Most filmmakers want their movie's title to show a deeper insight than the first glance reveals. It is a reasonable conceit. After all, it is no small accomplishment to immerse yourself into a project for months on end, even if it's done mostly on autopilot. This title, though, is insightful to an almost prophetic degree, as you'd be able to tell within the first half hour of watching the unstoppable downward spiral that is Ice Age: Collision Course.
It begins, as usual, the way the last film ends - with Scrat the saber-tooth squirrel's primeval chase after the elusive acorn. The last time that happened, it led to the Earth's crust splitting to lead it to the next level of its development.

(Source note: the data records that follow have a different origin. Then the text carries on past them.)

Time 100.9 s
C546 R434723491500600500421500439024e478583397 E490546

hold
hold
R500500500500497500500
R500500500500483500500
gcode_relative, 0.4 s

This time, though, the effects reach further from the planet, as Scrat ends up on a flying saucer that takes it into space, where it inadvertently sets a bunch of asteroids on a collision course with Earth.
And so we find Manny (Ray Romano) the woolly mammoth and his motley pack trying frantically to evade yet another extinction event that spirals quickly out of control while they also try to deal with the smaller problems that come with being alive and sentient. Even as Buck (Simon Pegg) the one-eyed weasel weasels out the secrets of a universe that is constantly trying to kill Earth and its fragile inhabitants, Manny is dealing with father-of-the-bride syndrome while Sid (John Leguizamo) the sloth gets dumped just as he's about to pop The Question.

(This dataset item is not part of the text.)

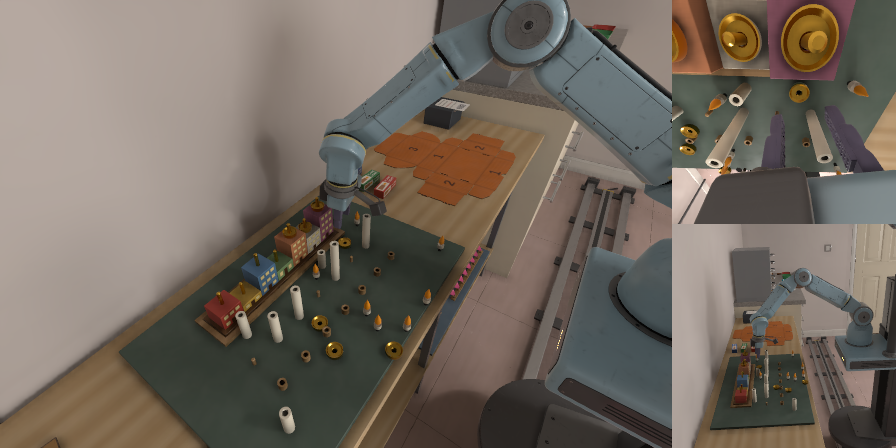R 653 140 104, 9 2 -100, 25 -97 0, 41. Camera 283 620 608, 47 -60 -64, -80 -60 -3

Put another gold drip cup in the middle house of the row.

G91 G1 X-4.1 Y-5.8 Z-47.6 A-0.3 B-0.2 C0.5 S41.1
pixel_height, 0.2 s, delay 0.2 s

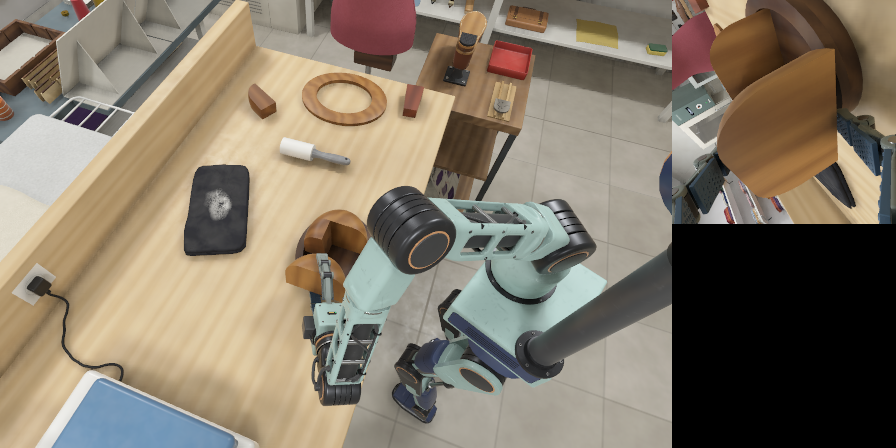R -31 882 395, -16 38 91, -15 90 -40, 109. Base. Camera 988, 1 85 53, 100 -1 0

While the Herd discovers an ancient stone monument that reveals the effects of asteroid collisions and how to deflect them, a pack of appropriately cartoon-villainish flying dinosaurs called Dromaeosaurs decide that their avian capabilities give them adequate protection from threats from the sky, and so go about their clumsy attempts at sabotaging Manny and the Herds' latest quest so all life could be annihilated, leaving Earth their sole dominion.
All of this must seem terribly exciting. After all, we're sure all of you have had at least one potty time existential crisis where you've wondered whether there was any meaning at all. This writer's personal nightmare involves a universe that came into existence because a celestial being sneezed. And it all makes so much sense if everything happened as a chain reaction because that's the most logical conclusion - everything beginning and ending all the time like a never-ending mushroom cloud of happenings that began with a quantum event. To be fair, though, this writer found musings over a Schrodinger universe to be far more fascinating that trying to follow a plot whose execution showed it about as much respect as someone who got their SO's name tattooed after the first snog.
Ice Age: Collision Course is one of those sequels, the kind that seem so very tired that you know the series will either die or go up from there. By this time most of its fans realise that the only real novelty to be found in these films is the premise. Even the draw of the previous films, i. e. the absolutely enchanting cast and moments of sublimated emotion created by their interactions, has devolved into a meaningless mess of inception of caricatures.
While the movie looks and sounds as divine as you'd expect, you can't expect to be drawn into the world with the same ferocity as the previous unless you're about four and this is your first experience with cartoons on a big screen. Mostly, you just find yourself trying to escape your ennui into "what ifs", or try to find some consolation in the infrequent moments of banana-peel humour thrown your way like scraps to alleviate starvation.
To conclude, this writer finds herself unequal to the task of being able to resist the temptation to point out the absolutely self-fulfilling nature of Ice Age: Collision Course.